Background:
- After reading Elon Musk discuss the efficiency trade-offs between integer and floating-point computation for Tesla AI5/AI6 chips in an X thread, I thought of testing the idea myself using free ASIC tools on Tiny Tapeout.
- Since I already have a fully-fledged TPU that does 8-bit integer (INT8) arithmetic we only just convert some logic to FP8 and make sure everything else works.
- With the previous project, I had tried doing FP8 with BF16 accumulation, but the chip area blew up. In retrospect, this was likely because I took extra space converting BF16 to FP8 for 8-bit ouptuts.

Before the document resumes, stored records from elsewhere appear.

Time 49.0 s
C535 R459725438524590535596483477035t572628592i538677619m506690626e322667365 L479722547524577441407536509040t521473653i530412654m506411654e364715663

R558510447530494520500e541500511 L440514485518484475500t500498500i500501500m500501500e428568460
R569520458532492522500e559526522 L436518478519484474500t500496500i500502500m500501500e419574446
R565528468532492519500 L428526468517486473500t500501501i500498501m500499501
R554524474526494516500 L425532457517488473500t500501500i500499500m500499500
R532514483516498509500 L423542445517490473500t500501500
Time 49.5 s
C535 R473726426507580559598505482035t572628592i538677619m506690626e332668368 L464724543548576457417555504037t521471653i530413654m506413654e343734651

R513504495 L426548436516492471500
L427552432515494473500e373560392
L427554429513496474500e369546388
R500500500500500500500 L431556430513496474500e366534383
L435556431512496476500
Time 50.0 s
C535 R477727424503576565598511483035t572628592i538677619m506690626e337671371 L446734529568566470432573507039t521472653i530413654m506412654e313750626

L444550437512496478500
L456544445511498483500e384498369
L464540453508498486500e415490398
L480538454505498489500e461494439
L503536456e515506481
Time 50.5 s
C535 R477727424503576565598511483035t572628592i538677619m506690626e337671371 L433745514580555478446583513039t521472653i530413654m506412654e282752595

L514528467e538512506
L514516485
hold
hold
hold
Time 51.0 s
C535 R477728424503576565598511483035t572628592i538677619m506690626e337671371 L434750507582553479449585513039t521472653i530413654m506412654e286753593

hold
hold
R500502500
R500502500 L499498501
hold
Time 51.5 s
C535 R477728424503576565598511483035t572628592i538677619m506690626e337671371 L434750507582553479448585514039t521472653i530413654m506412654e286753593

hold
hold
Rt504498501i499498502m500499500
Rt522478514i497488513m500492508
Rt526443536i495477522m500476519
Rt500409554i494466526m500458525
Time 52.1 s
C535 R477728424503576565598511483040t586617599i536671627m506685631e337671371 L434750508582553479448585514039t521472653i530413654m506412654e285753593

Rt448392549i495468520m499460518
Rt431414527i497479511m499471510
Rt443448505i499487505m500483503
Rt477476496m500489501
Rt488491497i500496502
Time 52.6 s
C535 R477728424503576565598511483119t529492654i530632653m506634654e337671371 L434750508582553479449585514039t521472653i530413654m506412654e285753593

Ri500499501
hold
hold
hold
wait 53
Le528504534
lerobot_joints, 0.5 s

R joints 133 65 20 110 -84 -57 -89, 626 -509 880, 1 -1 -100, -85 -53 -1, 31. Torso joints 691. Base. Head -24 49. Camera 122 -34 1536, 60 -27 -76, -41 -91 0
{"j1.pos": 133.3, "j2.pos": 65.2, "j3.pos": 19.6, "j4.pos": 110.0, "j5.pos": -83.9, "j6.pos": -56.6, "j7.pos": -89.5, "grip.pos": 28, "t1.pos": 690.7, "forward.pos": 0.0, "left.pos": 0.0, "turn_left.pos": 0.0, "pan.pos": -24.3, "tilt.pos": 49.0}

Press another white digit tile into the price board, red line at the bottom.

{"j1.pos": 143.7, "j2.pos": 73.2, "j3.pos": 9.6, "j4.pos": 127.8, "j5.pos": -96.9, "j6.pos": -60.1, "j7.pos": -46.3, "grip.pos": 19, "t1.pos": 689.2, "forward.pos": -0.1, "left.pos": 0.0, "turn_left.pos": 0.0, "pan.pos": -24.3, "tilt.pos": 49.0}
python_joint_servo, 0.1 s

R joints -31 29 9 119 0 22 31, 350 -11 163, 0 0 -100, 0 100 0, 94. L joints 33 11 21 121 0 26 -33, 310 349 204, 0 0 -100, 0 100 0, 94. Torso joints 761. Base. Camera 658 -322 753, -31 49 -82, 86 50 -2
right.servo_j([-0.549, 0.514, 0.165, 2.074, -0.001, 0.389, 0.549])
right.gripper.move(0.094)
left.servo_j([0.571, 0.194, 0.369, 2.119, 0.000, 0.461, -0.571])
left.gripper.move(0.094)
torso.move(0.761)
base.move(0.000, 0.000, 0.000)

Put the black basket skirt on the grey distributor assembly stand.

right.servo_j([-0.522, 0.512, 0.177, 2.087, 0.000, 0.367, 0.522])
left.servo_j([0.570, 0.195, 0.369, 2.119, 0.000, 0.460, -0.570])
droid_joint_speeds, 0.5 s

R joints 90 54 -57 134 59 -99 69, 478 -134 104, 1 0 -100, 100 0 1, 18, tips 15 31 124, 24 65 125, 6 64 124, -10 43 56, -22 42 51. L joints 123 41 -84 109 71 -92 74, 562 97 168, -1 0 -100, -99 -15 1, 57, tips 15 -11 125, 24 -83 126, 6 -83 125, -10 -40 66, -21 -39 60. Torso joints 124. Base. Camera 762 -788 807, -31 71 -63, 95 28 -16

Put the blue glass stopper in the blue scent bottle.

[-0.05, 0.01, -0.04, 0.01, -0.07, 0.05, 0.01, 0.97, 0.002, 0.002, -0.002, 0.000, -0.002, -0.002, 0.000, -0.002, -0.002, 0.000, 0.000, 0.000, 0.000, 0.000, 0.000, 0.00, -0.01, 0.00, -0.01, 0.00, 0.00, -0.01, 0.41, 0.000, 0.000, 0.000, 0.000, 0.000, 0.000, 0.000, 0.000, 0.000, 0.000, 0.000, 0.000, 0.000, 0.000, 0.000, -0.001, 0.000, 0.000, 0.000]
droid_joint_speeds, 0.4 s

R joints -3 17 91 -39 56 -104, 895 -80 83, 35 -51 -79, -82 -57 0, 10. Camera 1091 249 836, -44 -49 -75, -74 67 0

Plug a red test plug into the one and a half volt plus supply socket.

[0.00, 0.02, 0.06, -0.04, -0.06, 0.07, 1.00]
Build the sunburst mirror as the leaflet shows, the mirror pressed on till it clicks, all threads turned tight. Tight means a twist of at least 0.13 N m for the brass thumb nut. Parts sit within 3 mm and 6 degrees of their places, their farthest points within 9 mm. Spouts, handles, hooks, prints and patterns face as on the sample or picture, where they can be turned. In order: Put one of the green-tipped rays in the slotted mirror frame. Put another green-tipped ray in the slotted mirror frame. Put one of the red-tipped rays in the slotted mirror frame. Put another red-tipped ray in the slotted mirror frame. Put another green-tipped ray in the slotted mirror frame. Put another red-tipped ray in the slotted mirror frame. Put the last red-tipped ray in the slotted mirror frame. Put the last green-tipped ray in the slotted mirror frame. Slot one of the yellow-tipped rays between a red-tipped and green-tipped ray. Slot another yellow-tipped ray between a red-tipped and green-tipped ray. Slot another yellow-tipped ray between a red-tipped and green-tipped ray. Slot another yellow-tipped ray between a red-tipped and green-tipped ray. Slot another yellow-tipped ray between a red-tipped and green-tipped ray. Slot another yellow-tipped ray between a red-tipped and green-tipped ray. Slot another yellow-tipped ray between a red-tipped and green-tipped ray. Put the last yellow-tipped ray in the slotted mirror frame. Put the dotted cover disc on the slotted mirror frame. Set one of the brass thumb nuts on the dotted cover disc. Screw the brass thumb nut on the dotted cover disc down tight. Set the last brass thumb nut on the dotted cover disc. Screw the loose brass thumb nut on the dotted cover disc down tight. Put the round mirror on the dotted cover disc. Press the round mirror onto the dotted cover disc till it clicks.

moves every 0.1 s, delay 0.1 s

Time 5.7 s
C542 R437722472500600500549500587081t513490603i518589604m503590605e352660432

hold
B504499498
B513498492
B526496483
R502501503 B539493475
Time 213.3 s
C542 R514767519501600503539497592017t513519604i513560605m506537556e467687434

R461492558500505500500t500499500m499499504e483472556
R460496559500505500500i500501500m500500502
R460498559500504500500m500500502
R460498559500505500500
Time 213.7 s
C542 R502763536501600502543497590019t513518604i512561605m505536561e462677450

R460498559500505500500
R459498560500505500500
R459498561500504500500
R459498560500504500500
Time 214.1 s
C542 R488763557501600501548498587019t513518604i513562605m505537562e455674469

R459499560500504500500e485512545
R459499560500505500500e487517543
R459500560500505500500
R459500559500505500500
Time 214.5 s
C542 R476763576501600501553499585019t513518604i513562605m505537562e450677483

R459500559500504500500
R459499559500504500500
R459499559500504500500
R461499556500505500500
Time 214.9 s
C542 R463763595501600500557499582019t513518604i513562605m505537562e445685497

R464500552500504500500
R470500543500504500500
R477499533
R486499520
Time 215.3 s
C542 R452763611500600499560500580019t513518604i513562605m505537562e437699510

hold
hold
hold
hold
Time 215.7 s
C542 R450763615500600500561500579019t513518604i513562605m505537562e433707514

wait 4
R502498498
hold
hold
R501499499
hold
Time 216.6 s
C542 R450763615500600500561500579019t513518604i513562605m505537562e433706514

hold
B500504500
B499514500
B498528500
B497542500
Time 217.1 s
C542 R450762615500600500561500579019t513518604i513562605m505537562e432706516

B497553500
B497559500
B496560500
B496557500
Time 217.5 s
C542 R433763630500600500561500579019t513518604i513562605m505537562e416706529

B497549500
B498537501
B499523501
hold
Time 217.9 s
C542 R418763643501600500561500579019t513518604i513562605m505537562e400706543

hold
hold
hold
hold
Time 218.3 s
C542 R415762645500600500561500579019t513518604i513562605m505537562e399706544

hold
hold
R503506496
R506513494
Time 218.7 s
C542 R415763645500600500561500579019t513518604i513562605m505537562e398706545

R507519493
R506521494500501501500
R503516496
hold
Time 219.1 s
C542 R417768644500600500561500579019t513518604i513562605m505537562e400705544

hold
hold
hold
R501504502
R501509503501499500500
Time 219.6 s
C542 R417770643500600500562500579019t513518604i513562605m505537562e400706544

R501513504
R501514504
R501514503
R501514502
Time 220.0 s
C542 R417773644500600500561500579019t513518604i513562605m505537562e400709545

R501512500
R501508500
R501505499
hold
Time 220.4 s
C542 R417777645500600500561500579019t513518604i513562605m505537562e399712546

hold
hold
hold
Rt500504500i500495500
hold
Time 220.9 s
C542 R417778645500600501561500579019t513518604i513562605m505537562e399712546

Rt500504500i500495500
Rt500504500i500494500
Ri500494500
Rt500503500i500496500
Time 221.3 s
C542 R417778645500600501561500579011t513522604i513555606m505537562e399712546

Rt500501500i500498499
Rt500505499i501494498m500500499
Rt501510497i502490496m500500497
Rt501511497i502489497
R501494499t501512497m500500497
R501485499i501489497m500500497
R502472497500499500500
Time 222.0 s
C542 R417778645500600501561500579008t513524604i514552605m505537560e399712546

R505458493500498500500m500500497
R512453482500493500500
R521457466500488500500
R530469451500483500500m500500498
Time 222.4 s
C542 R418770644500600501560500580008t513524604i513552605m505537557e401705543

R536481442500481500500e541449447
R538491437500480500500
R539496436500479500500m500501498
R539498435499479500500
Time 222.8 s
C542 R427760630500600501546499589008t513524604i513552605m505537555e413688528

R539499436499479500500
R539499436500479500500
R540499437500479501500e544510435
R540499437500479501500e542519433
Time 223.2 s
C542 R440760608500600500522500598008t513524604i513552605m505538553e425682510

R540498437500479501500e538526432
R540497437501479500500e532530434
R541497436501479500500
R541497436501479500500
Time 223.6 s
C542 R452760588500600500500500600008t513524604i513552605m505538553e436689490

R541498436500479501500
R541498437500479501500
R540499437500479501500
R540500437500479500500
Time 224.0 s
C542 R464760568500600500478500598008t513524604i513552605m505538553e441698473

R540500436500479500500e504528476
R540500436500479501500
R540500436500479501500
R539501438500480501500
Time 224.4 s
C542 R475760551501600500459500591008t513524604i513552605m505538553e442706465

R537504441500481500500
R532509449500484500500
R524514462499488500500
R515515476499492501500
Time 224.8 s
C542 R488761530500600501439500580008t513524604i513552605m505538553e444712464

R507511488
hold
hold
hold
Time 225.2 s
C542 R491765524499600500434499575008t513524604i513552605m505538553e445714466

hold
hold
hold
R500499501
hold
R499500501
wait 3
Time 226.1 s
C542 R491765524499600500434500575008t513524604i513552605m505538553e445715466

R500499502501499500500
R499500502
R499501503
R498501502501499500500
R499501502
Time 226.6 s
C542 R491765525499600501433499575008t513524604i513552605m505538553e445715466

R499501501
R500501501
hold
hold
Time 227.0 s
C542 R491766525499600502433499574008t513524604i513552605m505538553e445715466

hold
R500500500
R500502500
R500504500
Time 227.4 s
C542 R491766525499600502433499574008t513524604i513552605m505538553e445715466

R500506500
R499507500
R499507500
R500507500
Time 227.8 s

- Later on in the previous project, I got rid of 8-bit outputs and kept every output in 16-bit numbers. So with back-conversion waste eliminated, time to try it out again.
Results:
-
Found different ways of implementing floating point logic for FP8 to BF16:
- Fused Multiply-Add for direct FP8 -> BF16 - requires an BF16 adder which can be tough and complex circuitry
- Simpler way - accumulate the FP8 product in an integer and then convert back to float. According to @cchan, this is also implemented in NVIDIA H100.
-
Optimized the datapath by merging the old project's
mmu_feederandcontrol_unitinto a single modulecontrol_unit. -
Have come up with plans for adding a second instruction for elementwise multiplications! It takes the same number of I/O cycles and is also handy with a systolic array!
-
Currently all manufacturability checks (LVS, Antenna, DRC) have passed in the Tiny Tapeout design flow and no setup, or hold violations have been found.
High Level Block Diagram:
Currently two tests are available, and both pass:
- Testing the precision of the MAC unit of the systolic array with randomly generated inputs from -10 to 10.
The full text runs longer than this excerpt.